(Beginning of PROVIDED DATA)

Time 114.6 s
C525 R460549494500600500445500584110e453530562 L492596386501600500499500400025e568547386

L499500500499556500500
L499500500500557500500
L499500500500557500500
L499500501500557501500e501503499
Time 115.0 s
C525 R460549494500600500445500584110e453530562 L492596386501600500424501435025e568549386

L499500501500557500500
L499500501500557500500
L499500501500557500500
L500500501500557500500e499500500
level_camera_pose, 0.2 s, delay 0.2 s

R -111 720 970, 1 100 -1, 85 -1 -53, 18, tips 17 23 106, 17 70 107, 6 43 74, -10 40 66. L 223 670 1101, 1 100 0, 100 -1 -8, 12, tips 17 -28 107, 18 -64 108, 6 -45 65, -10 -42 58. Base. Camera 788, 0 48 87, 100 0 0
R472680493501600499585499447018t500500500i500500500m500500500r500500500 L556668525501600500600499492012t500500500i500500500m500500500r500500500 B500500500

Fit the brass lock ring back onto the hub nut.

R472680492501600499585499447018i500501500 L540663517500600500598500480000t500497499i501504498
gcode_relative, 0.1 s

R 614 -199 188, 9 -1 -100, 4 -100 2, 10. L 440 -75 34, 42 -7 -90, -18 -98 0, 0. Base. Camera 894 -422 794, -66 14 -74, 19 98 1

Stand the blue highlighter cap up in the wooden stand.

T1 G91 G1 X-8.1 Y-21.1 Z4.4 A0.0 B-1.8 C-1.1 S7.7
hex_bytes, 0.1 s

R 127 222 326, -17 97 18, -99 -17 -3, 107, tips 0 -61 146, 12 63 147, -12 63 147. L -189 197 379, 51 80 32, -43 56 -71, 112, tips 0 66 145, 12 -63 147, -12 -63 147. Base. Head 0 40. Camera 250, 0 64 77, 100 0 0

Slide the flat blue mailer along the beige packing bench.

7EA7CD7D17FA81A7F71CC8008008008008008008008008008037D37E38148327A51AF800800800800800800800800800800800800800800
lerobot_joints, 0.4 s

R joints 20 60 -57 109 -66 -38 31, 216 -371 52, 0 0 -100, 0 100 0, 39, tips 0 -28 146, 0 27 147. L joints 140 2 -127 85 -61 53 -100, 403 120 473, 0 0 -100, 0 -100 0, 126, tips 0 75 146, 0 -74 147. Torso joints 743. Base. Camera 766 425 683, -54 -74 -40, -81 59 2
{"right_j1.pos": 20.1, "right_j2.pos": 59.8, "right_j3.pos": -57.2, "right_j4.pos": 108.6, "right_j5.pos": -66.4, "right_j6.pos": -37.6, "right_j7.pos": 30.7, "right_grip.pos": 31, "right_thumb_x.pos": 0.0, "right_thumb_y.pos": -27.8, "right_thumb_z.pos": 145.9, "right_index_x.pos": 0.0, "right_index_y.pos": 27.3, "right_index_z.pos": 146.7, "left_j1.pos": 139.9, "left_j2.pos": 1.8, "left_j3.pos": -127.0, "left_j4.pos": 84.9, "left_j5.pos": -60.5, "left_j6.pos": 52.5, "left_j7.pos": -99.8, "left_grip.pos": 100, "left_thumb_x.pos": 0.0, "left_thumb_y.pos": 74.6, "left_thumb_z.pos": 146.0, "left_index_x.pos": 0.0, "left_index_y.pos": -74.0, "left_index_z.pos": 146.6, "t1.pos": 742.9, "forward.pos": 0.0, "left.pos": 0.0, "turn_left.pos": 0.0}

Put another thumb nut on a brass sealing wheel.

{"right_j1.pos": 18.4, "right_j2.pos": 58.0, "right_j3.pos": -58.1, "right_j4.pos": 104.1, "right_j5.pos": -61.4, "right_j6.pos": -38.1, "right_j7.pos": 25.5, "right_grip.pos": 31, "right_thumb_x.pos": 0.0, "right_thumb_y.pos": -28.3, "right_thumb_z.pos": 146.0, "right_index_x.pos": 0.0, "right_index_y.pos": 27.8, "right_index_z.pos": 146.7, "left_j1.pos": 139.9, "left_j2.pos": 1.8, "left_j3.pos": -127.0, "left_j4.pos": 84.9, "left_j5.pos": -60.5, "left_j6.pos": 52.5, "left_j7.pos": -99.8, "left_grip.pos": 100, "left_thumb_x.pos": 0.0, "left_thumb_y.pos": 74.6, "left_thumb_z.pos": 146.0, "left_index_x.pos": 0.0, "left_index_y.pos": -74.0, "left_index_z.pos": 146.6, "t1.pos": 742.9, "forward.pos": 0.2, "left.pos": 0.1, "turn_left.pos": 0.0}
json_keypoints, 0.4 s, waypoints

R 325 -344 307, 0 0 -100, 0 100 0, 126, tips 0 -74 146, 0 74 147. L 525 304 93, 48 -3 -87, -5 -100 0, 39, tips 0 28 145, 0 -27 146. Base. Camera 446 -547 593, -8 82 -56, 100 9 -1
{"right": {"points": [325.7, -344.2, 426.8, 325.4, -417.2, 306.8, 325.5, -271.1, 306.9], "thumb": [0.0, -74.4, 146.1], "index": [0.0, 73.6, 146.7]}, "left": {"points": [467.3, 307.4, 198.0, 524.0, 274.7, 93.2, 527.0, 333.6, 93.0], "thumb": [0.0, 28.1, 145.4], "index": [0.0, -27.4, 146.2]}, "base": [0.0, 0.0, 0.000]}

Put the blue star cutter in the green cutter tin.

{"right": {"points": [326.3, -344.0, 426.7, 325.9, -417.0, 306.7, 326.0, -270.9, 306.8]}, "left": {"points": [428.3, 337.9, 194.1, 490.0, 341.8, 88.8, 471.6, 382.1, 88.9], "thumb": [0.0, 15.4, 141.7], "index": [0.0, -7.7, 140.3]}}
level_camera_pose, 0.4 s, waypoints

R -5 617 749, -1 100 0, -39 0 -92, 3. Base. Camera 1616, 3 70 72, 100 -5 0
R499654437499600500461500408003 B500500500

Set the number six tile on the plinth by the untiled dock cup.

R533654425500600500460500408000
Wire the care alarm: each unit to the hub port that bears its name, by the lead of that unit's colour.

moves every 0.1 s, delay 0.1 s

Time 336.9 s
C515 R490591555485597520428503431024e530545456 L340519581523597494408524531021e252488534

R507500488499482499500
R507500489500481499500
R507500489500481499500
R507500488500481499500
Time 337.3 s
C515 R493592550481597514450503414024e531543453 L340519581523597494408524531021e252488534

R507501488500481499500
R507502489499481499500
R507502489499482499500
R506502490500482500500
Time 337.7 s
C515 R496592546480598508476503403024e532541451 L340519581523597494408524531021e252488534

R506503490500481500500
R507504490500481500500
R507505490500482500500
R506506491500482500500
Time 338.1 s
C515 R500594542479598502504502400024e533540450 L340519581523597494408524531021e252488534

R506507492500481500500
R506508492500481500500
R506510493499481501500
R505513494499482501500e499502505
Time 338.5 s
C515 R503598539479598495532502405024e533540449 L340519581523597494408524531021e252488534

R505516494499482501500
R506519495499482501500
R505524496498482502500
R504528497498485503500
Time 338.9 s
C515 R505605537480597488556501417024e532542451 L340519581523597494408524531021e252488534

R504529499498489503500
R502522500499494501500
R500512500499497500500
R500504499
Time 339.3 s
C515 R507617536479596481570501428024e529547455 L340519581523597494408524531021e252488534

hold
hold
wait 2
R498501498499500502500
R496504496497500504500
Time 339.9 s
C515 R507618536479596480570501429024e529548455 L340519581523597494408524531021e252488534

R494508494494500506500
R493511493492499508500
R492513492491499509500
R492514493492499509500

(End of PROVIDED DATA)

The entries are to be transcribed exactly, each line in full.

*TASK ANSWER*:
Time 114.6 s
C525 R460549494500600500445500584110e453530562 L492596386501600500499500400025e568547386

L499500500499556500500
L499500500500557500500
L499500500500557500500
L499500501500557501500e501503499
Time 115.0 s
C525 R460549494500600500445500584110e453530562 L492596386501600500424501435025e568549386

L499500501500557500500
L499500501500557500500
L499500501500557500500
L500500501500557500500e499500500
level_camera_pose, 0.2 s, delay 0.2 s

R -111 720 970, 1 100 -1, 85 -1 -53, 18, tips 17 23 106, 17 70 107, 6 43 74, -10 40 66. L 223 670 1101, 1 100 0, 100 -1 -8, 12, tips 17 -28 107, 18 -64 108, 6 -45 65, -10 -42 58. Base. Camera 788, 0 48 87, 100 0 0
R472680493501600499585499447018t500500500i500500500m500500500r500500500 L556668525501600500600499492012t500500500i500500500m500500500r500500500 B500500500

Fit the brass lock ring back onto the hub nut.

R472680492501600499585499447018i500501500 L540663517500600500598500480000t500497499i501504498
gcode_relative, 0.1 s

R 614 -199 188, 9 -1 -100, 4 -100 2, 10. L 440 -75 34, 42 -7 -90, -18 -98 0, 0. Base. Camera 894 -422 794, -66 14 -74, 19 98 1

Stand the blue highlighter cap up in the wooden stand.

T1 G91 G1 X-8.1 Y-21.1 Z4.4 A0.0 B-1.8 C-1.1 S7.7
hex_bytes, 0.1 s

R 127 222 326, -17 97 18, -99 -17 -3, 107, tips 0 -61 146, 12 63 147, -12 63 147. L -189 197 379, 51 80 32, -43 56 -71, 112, tips 0 66 145, 12 -63 147, -12 -63 147. Base. Head 0 40. Camera 250, 0 64 77, 100 0 0

Slide the flat blue mailer along the beige packing bench.

7EA7CD7D17FA81A7F71CC8008008008008008008008008008037D37E38148327A51AF800800800800800800800800800800800800800800
lerobot_joints, 0.4 s

R joints 20 60 -57 109 -66 -38 31, 216 -371 52, 0 0 -100, 0 100 0, 39, tips 0 -28 146, 0 27 147. L joints 140 2 -127 85 -61 53 -100, 403 120 473, 0 0 -100, 0 -100 0, 126, tips 0 75 146, 0 -74 147. Torso joints 743. Base. Camera 766 425 683, -54 -74 -40, -81 59 2
{"right_j1.pos": 20.1, "right_j2.pos": 59.8, "right_j3.pos": -57.2, "right_j4.pos": 108.6, "right_j5.pos": -66.4, "right_j6.pos": -37.6, "right_j7.pos": 30.7, "right_grip.pos": 31, "right_thumb_x.pos": 0.0, "right_thumb_y.pos": -27.8, "right_thumb_z.pos": 145.9, "right_index_x.pos": 0.0, "right_index_y.pos": 27.3, "right_index_z.pos": 146.7, "left_j1.pos": 139.9, "left_j2.pos": 1.8, "left_j3.pos": -127.0, "left_j4.pos": 84.9, "left_j5.pos": -60.5, "left_j6.pos": 52.5, "left_j7.pos": -99.8, "left_grip.pos": 100, "left_thumb_x.pos": 0.0, "left_thumb_y.pos": 74.6, "left_thumb_z.pos": 146.0, "left_index_x.pos": 0.0, "left_index_y.pos": -74.0, "left_index_z.pos": 146.6, "t1.pos": 742.9, "forward.pos": 0.0, "left.pos": 0.0, "turn_left.pos": 0.0}

Put another thumb nut on a brass sealing wheel.

{"right_j1.pos": 18.4, "right_j2.pos": 58.0, "right_j3.pos": -58.1, "right_j4.pos": 104.1, "right_j5.pos": -61.4, "right_j6.pos": -38.1, "right_j7.pos": 25.5, "right_grip.pos": 31, "right_thumb_x.pos": 0.0, "right_thumb_y.pos": -28.3, "right_thumb_z.pos": 146.0, "right_index_x.pos": 0.0, "right_index_y.pos": 27.8, "right_index_z.pos": 146.7, "left_j1.pos": 139.9, "left_j2.pos": 1.8, "left_j3.pos": -127.0, "left_j4.pos": 84.9, "left_j5.pos": -60.5, "left_j6.pos": 52.5, "left_j7.pos": -99.8, "left_grip.pos": 100, "left_thumb_x.pos": 0.0, "left_thumb_y.pos": 74.6, "left_thumb_z.pos": 146.0, "left_index_x.pos": 0.0, "left_index_y.pos": -74.0, "left_index_z.pos": 146.6, "t1.pos": 742.9, "forward.pos": 0.2, "left.pos": 0.1, "turn_left.pos": 0.0}
json_keypoints, 0.4 s, waypoints

R 325 -344 307, 0 0 -100, 0 100 0, 126, tips 0 -74 146, 0 74 147. L 525 304 93, 48 -3 -87, -5 -100 0, 39, tips 0 28 145, 0 -27 146. Base. Camera 446 -547 593, -8 82 -56, 100 9 -1
{"right": {"points": [325.7, -344.2, 426.8, 325.4, -417.2, 306.8, 325.5, -271.1, 306.9], "thumb": [0.0, -74.4, 146.1], "index": [0.0, 73.6, 146.7]}, "left": {"points": [467.3, 307.4, 198.0, 524.0, 274.7, 93.2, 527.0, 333.6, 93.0], "thumb": [0.0, 28.1, 145.4], "index": [0.0, -27.4, 146.2]}, "base": [0.0, 0.0, 0.000]}

Put the blue star cutter in the green cutter tin.

{"right": {"points": [326.3, -344.0, 426.7, 325.9, -417.0, 306.7, 326.0, -270.9, 306.8]}, "left": {"points": [428.3, 337.9, 194.1, 490.0, 341.8, 88.8, 471.6, 382.1, 88.9], "thumb": [0.0, 15.4, 141.7], "index": [0.0, -7.7, 140.3]}}
level_camera_pose, 0.4 s, waypoints

R -5 617 749, -1 100 0, -39 0 -92, 3. Base. Camera 1616, 3 70 72, 100 -5 0
R499654437499600500461500408003 B500500500

Set the number six tile on the plinth by the untiled dock cup.

R533654425500600500460500408000
Wire the care alarm: each unit to the hub port that bears its name, by the lead of that unit's colour.

moves every 0.1 s, delay 0.1 s

Time 336.9 s
C515 R490591555485597520428503431024e530545456 L340519581523597494408524531021e252488534

R507500488499482499500
R507500489500481499500
R507500489500481499500
R507500488500481499500
Time 337.3 s
C515 R493592550481597514450503414024e531543453 L340519581523597494408524531021e252488534

R507501488500481499500
R507502489499481499500
R507502489499482499500
R506502490500482500500
Time 337.7 s
C515 R496592546480598508476503403024e532541451 L340519581523597494408524531021e252488534

R506503490500481500500
R507504490500481500500
R507505490500482500500
R506506491500482500500
Time 338.1 s
C515 R500594542479598502504502400024e533540450 L340519581523597494408524531021e252488534

R506507492500481500500
R506508492500481500500
R506510493499481501500
R505513494499482501500e499502505
Time 338.5 s
C515 R503598539479598495532502405024e533540449 L340519581523597494408524531021e252488534

R505516494499482501500
R506519495499482501500
R505524496498482502500
R504528497498485503500
Time 338.9 s
C515 R505605537480597488556501417024e532542451 L340519581523597494408524531021e252488534

R504529499498489503500
R502522500499494501500
R500512500499497500500
R500504499
Time 339.3 s
C515 R507617536479596481570501428024e529547455 L340519581523597494408524531021e252488534

hold
hold
wait 2
R498501498499500502500
R496504496497500504500
Time 339.9 s
C515 R507618536479596480570501429024e529548455 L340519581523597494408524531021e252488534

R494508494494500506500
R493511493492499508500
R492513492491499509500
R492514493492499509500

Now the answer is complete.